Two examples that spring to mind include:

  • solving a\cdot\cos\theta\pm b\cdot\sin\theta=c for \theta (relative velocity example with - below)
  • maximising a\cdot\cos\theta\pm b\cdot\sin\theta without the use of calculus

a\cdot \cos\theta- b\cdot\sin\theta

Note first of all the similarity between:

\displaystyle a\cdot \cos\theta-b\cdot \sin \theta\sim \sin\phi\cos\theta-\cos\phi\sin\theta.

This identity is in the Department of Education formula booklet.

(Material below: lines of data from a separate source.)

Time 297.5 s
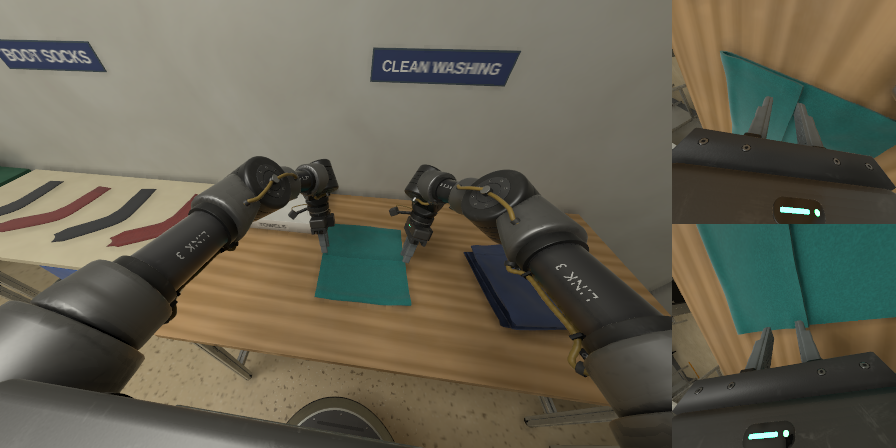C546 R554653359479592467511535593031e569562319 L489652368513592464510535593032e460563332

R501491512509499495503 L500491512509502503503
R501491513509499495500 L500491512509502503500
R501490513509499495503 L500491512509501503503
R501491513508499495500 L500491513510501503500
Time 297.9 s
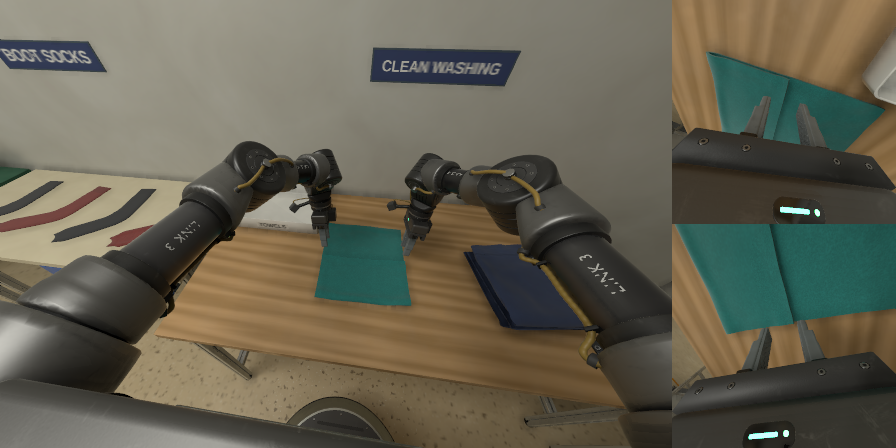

The only problem is that a and b are not necessarily sines and cosines respectively. Consider them, however, as opposites and adjacents to an angle in a right-angled-triangle as shown:

triangle

Using Pythagoras Theorem, the hypotenuse is \sqrt{a^2+b^2} and so if we multiply our expression by \displaystyle \frac{\sqrt{a^2+b^2}}{\sqrt{a^2+b^2}} then we have something:

\displaystyle \frac{\sqrt{a^2+b^2}}{\sqrt{a^2+b^2}}\cdot \left(a\cdot \cos\theta- b\cdot\sin\theta\right)

\displaystyle=\sqrt{a^2+b^2}\cdot \left(\frac{a}{\sqrt{a^2+b^2}}\cos\theta-\frac{b}{\sqrt{a^2+b^2}}\sin\theta\right)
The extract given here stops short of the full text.